新人です。
タクシーの自動ドア。
バスの扉のようにボタン一つで自動開閉するのかと思っていたら、実は手動のレバー操作だったことに驚いた。
しかし、手動のレバー操作だからこそ、微妙な開閉具合を調整できるので、壁や他車に当たらないように出来るのだ。
あと、全てのタクシー会社がそうかは分からないが、釣り銭はドライバー個人が用意するというのも驚きだった。

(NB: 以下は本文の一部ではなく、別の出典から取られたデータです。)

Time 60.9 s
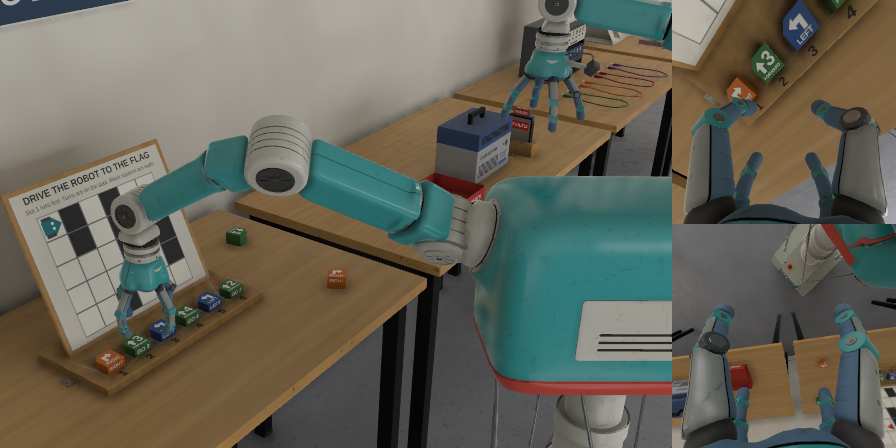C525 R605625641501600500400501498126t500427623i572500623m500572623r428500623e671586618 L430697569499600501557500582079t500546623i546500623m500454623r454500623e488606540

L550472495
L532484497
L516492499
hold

朝から一万円札を出された時の事を考えると、始業の時には数万円分の千円札と小銭を用意しなければならない。
これが中々負担になる。
しかも、地震の後の自粛ムードの影響で売り上げが上がらないような状況で、実質的な給料が手取り十万円程度だったので、釣り銭を用意するのは大変だった。
家賃と光熱費を払ったら残らないのだ。
長年勤める先輩達でさえ売り上げが上がらず苦労しているようだった。
俺は研修が終わり、独り立ちするとお客様を乗せるためにドアを明けたときに、
『こんにちは。新人です。よろしくお願いします。』
と、挨拶するようにしていた。
大抵の人は好意的に受け止めてくれ、中には会社の部下らしき人と一緒に乗車したお客が、『おー、いいねー、年が言ってても、新人ですって挨拶出来る。お前も見習えよ。』などと言ってくれた事もあった。
しかし、中にはあからさまに嫌な顔をする客もいた。
とある駅で乗ってきた夫婦らしき客。
『新人です。』と挨拶すると、旦那の方が『チッ』と舌打ちしたかと思うと、『何だ、新人かよ。』と言った。
その後、行き先を告げるが、そこは新しく出来た施設らしく聞いたことがない場所だった。
『申し訳ありません。場所が分からないので教えて頂けますか?』
と言うと、また『チッ』と舌打ちをして、
『何だよ。知らねーのかよ。とにかく出たら真っ直ぐ行け!』
俺は『はい。』と言うと、駅のロータリーを出て、真っ直ぐの道に入ろうとした。すると、
『どこ行くんだ!』
『え?真っ直ぐでは?』
『真っ直ぐっつったら、こっちだろ!』
と、ロータリーを出て右側の道を指さす。
俺は『すいません。』と言って、そちらに進み、
『次はどちらですか?』
と聞いた。
『突き当たりを右だ!』
言われたとおり突き当たりまで真っ直ぐ行こうと思い、幹線道路を直進しようとすると、
『どこ行くんだ!突き当たり右って言っただろ!』
『え?でも突き当たりって……』
『だからここが突き当たりだろーが!日本語分かんねーのか!』
この場所は幹線道路と交差してはいるが、十字路で直線の道もかなり広いので、突き当たりと認識する人はほぼいないと思う。
それが証拠に、隣の奥さんが、
『あなたの言い方が悪いのよ。』
と言った。しかし、
『お前は黙ってろ!』
と、聞く耳を持たない。
こんな人間もいるんだ。と、呆れると同時に奥さんも大変だなと同情してしまった。
路線バスの仕事もそうだったが、タクシーはより一層人間観察の仕事だなと思った瞬間だった。